A Bit of a Test is a farce by Ben Travers. It was the last, and least successful, of the series of twelve Aldwych farces that ran in uninterrupted succession at the Aldwych Theatre in London from 1923 to 1933. The play depicts the efforts of the England cricket captain to keep his star batsman out of trouble during an Ashes series in Australia.

The piece opened on 30 January 1933 and ran until 3 June, a total of 142 performances.

==Background==

The actor-manager Tom Walls had produced, directed and co-starred in nine Aldwych farces between 1923 and 1932. By the early 1930s his interest was moving from theatre to cinema, and though he produced the last three farces in the series he did not appear in them. Ben Travers, who had written all but three of the series, made no attempt to write Walls-type roles for another actor to play. Ralph Lynn, who had co-starred with Walls in the earlier farces, became the sole star for Dirty Work, Fifty-Fifty and A Bit of a Test. By 1933 some regular members of the Aldwych company had left, but there remained Lynn, in his customary "silly ass" roles, Robertson Hare, as a figure of put-upon respectability; Mary Brough as a good-hearted battle-axe; and the saturnine Gordon James.

Travers was a passionate devotee of cricket. In the wake of the controversial "Bodyline" series in Australia, he thought the general public would welcome a farce about the game. The British public was reasonably receptive, but the Australian public was not. Touring productions of the Aldwych farces had generally done well in Australia, but A Bit of a Test closed within four nights of opening in Melbourne. Travers commented that the Australians had a faulty sense of humour about themselves, particularly where cricket was concerned. "A sense of humor might have enabled the cricket controversy to have been avoided."

==Original cast==
- Ben Craggs – Frederick Burtwell
- Gilbert Augustus Pogson – Robertson Hare
- "Dandy" Stratton – Ralph Lynn
- Colin Chilcote – Cameron Carr
- Sylvia Dale – Renée Gadd
- Mrs Rusby – Mary Brough
- Mrs Dunwiddy – Maidie Hope
- Rosemary Dunwiddy – Joan Brierley
- Schneider – E Louis Bradfield
- Old Dale – Gordon James
- Peters – William Collins
- Superintendent Barker – Charles Farrell
- PC Peck – Wilfred Hyde White

==Synopsis==
Pogson, the captain of the English cricket team, is desperate to keep his star batsman, Stratton, in good form. At the close of the first day of the Brisbane test match, Stratton's score is 72 not out. His cricketing talent is offset, in Pogson's view, by his playboy habits. He has caused consternation by bringing a girlfriend, Sylvia Dale, into the dressing room, and Pogson is even more concerned when he learns that Stratton intends to drive out overnight to the Dale family's bungalow in the outback. Stratton, ever gallant, wishes to protect Sylvia's grandfather from a threatened attack by local bandits.

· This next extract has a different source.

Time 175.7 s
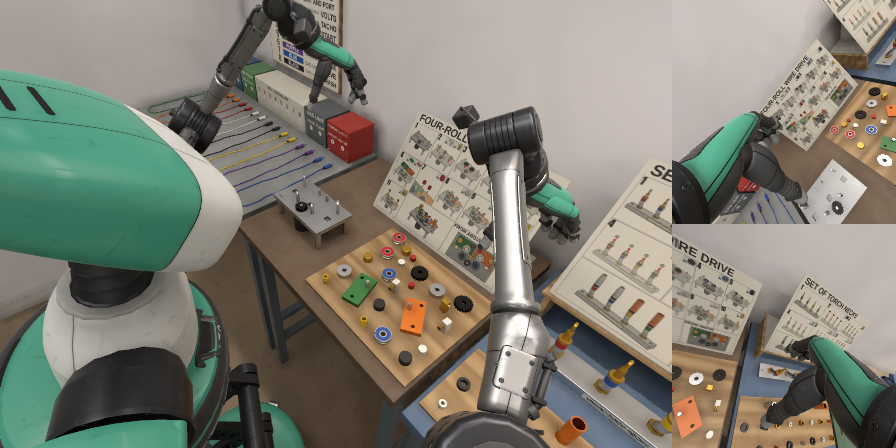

Pogson reluctantly sets off in pursuit, accompanied by the dauntless Mrs Rusby. At the bungalow, old Dale is held up by the bandits; Stratton and Sylvia engage them in combat, in which Pogson joins. While battle rages, Mrs Rusby leaps into the saddle and rides off to fetch the police. When they arrive, Stratton, who has laid out the bandits with a crowbar, sets about the police, not realising who they are.

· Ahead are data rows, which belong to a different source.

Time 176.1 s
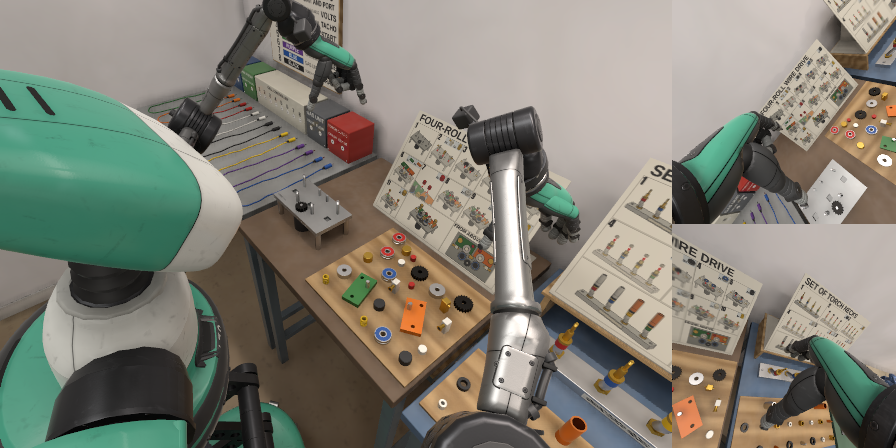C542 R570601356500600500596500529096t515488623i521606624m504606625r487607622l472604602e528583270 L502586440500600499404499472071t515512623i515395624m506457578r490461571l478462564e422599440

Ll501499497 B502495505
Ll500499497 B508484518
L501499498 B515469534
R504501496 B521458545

The next morning, back in Brisbane, Stratton seems to be in such serious trouble with the police that there is little hope that Pogson can get him to the crease to resume his innings. The police, however, put cricket before minor infringements of law and order, and Stratton and Pogson get to the ground in time.

==Critical reception==
The Times thought the running battle in the second act highly effective, but found that the resolution of the plot in the last act was too slow and not comic enough. Ivor Brown in The Observer also thought the second act the highlight: "essential, victorious Aldwych nonsense. O rare Ben Travers!" The Manchester Guardian commented, "The Aldwych Gentlemen v. Players can hold their own even on that tricky wicket the financial state of the London theatres in 1933."